Plot a UMAP with the genes from a given metagene highlighted and annotated.

Parameters:
  • gdata (AnnData) – The AnnData object holding the gene embedding (from embedding.get_adata).

  • mg (str, optional) – The metagene identifier (leiden cluster number) (optional).

  • title (str, optional) – The title of the plot. (optional).
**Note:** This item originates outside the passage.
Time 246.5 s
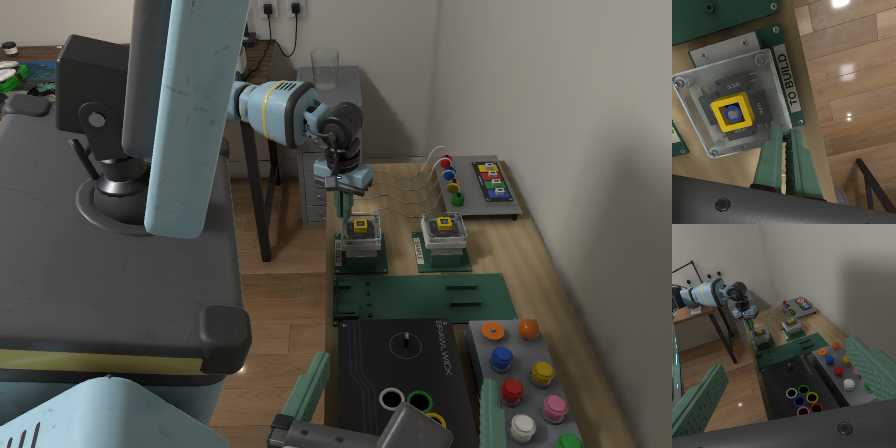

plot_metagenes_scores(adata, metagenes, column, plot=None)[source]

Plot a Seaborn clustermap with the gene module scores for a list of metagenes over a covariate (column). Requires running score_metagenes previously.

Parameters:
  • adata (AnnData) – The AnnData object holding the cell embedding (from embedding.CellEmbedding.get_adata).

  • metagenes (dict) – Dict of metagenes identifiers to plot in clustermap.

  • column (str) – Covariate in obs dataframe of AnnData.

  • column – Covariate in obs dataframe of AnnData.

  • plot (str) – Filename for saving a figure.

plot_similarities(gene, n_genes=10, save=None)[source]

Plot a horizontal bar plot of cosine similarity of the most similar vectors to ‘gene’ argument.

Parameters:
  • gene (str, optional) – The gene symbol of the gene of interest.

  • save – The path to save the figure (optional).

Returns:

A matplotlib axes object representing the plot.

Return type:

matplotlib.figure.axes

read_embedding(filename)[source]

Read a .vec embedding file into a dict of gene -> vector.

Parameters:

filename (str) – Path to .vec file (first line: dimensions, remaining: gene vectors).

Returns:

Mapping from gene symbol to numpy array.

Return type:

dict

static read_vector(vec)[source]

Read a .vec file into a dict of gene vectors and a dimension string.

Parameters:

vec (str) – Path to .vec file.

Returns:

Mapping from gene symbol to list of floats, and dimension header line.

Return type:

tuple of (dict, str)

score_metagenes(adata, metagenes)[source]

Score a list of metagenes (get_metagenes) over all cells.

Parameters:
  • adata (AnnData) – The AnnData object holding the cell embedding (from embedding.CellEmbedding.get_adata).

  • metagenes (dict) – Dict of metagenes identifiers to plot in clustermap.